We welcome you today of our study of great Bible characters in that
we think today about the apostle Paul.
Who is that man who went from Saul of Tarsus, the persecutor, to
Paul, the apostle and preacher of the Gospel?
What a wonderful example Paul serves, as a man who did a
complete 180° turn in his life.
What do you know about Saul, who changed his life and became
the apostle Paul?
Saul of Tarsus was a man, who was born in the city of Tarsus, in
the area of Cilicia. That was his hometown, according to Acts 9:11. Cilicia
is a little bit north and a little bit east of what we think of as Israel today.
When we think about Saul, he was a Hebrew. ‘Of Hebrews,’ Philippians
3:5. He referred to himself, as concerning the nation of Israel, a Hebrew of
Hebrews. He was a Benjaminite, zealous for the law of God. He was of the
chief stock of Israel. He would say, in the top rungs, you might say, of the

people of Israel. He was a very proud Jew trying to follow the law of Israel
and the traditions of the fathers who'd been passed down.
By trade, Saul was a tent maker, Acts 18:1-3. We learned that when
Paul met up with Priscilla and Aquila, because they were of the same trade.
They were tentmakers. They had some association,naturally, that way. He
wasn't afraid to work. Hard work wasn't the issue. He worked on the side,
as well, but he always strove to put the kingdom first. He was, as he
referred to himself, a Pharisee.
Now a Pharisee, the word Pharisee literally means separate. They
tried to live a separate life. They tried to be separate from the rest of Israel.
They wanted to follow the law and the mission of the traditions of Israel to
the strictest sense. They sometimes, as you'll see in the speaking of Jesus
to the Pharisees, elevated their tradition right up there with the word of
God. But, these are people who took their religion very seriously and who
had a rich history in that. Paul said a ‘Pharisee of Pharisees,’ zeal for the
law, concerning righteousness. He wasn't afraid to be persecuted for those
things. Saul had a great training in that law, even at the feet of the man
known as Gamaliel, Acts 22:3. One of the great scribes and scholars of his
day and age was the man Paul sat at the feet of to learn about these
things. Saul of Tarsus excelled exceptionally above many of his own
contemporaries, he'll say, in the law and the traditions, Galatians 1:13-14.
When we think about this man, he was a man steeped in the rich
history of Israel. He loved the law of God. He wanted to stay true to those
traditions. He was trying honestly, with a good conscience, to follow that
law. We are now first introduced to Saul. The first mention of Saul by name
in the Bible, is in Acts 7:58.
I want you listen to these words in Acts 7:58. Where did we first
learn about Saul of Tarsus? At the stoning of Stephen. We learn this: verse
58 says, "And they cast him, that's Stephen, out of the city and stoned
him. The witnesses laid down their clothes at the feet of a young man
named Saul." Here's Saul, a young man, and he's participating, even by
holding the coats. He is a witness to, as the old law has taught, they were
living by; "Let everything be done at the mouth of two or three witnesses."
He is a witness. He's holding their coats. He's watching them murder this
man. He is no doubt consenting to his death as well. Acts 8:1 following.

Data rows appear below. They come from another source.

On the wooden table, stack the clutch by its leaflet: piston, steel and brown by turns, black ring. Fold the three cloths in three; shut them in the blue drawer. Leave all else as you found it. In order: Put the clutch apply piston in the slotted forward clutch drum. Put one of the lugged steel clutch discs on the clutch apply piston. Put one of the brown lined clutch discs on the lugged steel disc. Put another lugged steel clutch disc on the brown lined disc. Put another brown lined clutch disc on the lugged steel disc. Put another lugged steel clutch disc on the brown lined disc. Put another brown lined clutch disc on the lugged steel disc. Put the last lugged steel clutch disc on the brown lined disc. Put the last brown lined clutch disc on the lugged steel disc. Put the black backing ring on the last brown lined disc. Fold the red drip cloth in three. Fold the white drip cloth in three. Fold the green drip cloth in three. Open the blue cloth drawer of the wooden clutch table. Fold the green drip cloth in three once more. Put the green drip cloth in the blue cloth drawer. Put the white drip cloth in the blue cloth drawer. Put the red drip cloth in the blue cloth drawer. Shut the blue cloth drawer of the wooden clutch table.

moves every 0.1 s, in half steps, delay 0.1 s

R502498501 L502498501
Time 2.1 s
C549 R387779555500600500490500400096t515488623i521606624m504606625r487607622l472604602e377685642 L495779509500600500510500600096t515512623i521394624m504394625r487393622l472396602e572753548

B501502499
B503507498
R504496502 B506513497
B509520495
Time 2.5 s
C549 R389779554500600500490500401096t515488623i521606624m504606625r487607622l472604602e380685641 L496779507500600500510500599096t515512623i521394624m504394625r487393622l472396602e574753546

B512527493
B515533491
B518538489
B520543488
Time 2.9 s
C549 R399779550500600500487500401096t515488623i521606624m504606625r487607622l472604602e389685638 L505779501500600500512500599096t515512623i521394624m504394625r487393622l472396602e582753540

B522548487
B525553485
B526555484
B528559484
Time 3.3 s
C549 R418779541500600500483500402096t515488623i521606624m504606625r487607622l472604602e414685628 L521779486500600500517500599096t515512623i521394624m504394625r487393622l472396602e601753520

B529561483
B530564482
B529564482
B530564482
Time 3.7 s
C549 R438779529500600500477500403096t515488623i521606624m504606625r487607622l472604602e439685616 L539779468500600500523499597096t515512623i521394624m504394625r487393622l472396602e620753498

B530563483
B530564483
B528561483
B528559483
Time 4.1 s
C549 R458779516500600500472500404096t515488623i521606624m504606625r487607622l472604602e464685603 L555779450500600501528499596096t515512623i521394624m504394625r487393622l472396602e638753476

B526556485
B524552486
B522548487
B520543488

When we think about Saul, he was zealous for what he believed in.
Saul, if there's one thing you could say is a constant about Saul who
became Paul, he was always zealous in what he believed in. Paul, or Saul,
zealously persecuted the church.
Acts 8, you'll notice these words beginning in verse 1, "Saul was
consenting to the death of Stephen. At that time a great persecution
arose against the church", look in verse three, "as for Saul, he made havoc
of the church, entering every house dragging off men and women, and
committing them to prison."
You look in Acts 9, right before Jesus confronts him. He has letters
of approval from the synagogue that if he finds any of the 'way', he can bind
them and put them in prison. He was zealous for what he believed in.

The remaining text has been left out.